De Gennaro e il paradosso dei suoi accusatori

Massimo Bordin
Ragionare sui fatti, in un clima in cui molti berciano parole come “sveglia!” e “vergogna!!”, è fatica ingrata, però vale la pena provarci. Un primo fatto: le vicende del G8 di Genova vennero considerate di eccezionale gravità già mentre si svolgevano.

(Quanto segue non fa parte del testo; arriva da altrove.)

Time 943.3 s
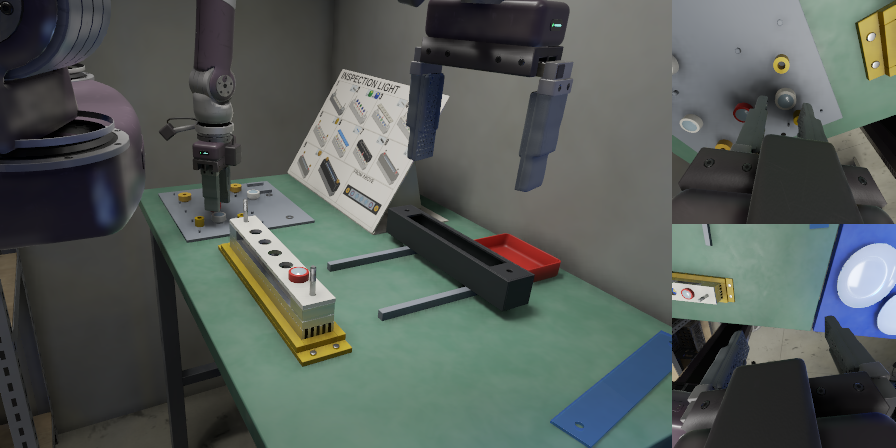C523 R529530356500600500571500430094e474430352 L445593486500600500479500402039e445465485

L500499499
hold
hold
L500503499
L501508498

Ragionare sui fatti, in un clima in cui molti berciano parole come “sveglia!” e “vergogna!!”, è fatica ingrata, però vale la pena provarci. Un primo fatto: le vicende del G8 di Genova vennero considerate di eccezionale gravità già mentre si svolgevano. Non solo la morte del giovane Giuliani ma anche i fatti della Diaz e di Bolzaneto. Tanto è vero che, secondo fatto, il Parlamento approntò in poche settimane un comitato ad hoc per ascoltare i protagonisti di quelle vicende. Nessuno, tranne Rifondazione comunista, chiese le dimissioni del ministro dell’Interno o del capo della polizia, che da poco era De Gennaro. Si può pensare che fu giusto o sbagliato, sta di fatto che andò così. Naturalmente la vicenda ebbe una ricaduta giudiziaria.

 

De Gennaro fu assolto in primo grado, condannato in appello, definitivamente assolto dalla cassazione. Dal Viminale andò al coordinamento dei servizi segreti e il governo Monti lo vide sottosegretario con delega ai servizi. Il governo Letta lo nominò alla presidenza di Finmeccanica. Fu allora che venne di nuovo evocata la vicenda genovese, oggi di nuovo richiamata dopo la nota sentenza europea. Dunque il paradosso è duplice. Per gli incarichi di responsabilità dove De Gennaro avrebbe potuto in ipotesi reiterare il reato, per il quale peraltro è stato assolto, le critiche furono isolate. Da quando è a Finmeccanica sono cresciute. Secondo paradosso: si fanno grandi proclami antimafia ma i proclamatori plaudono alla messa in stato d’accusa di chi ha arrestato Riina, alla condanna di chi ha arrestato Santapaola, alle dimissioni di chi ha portato Buscetta in Italia.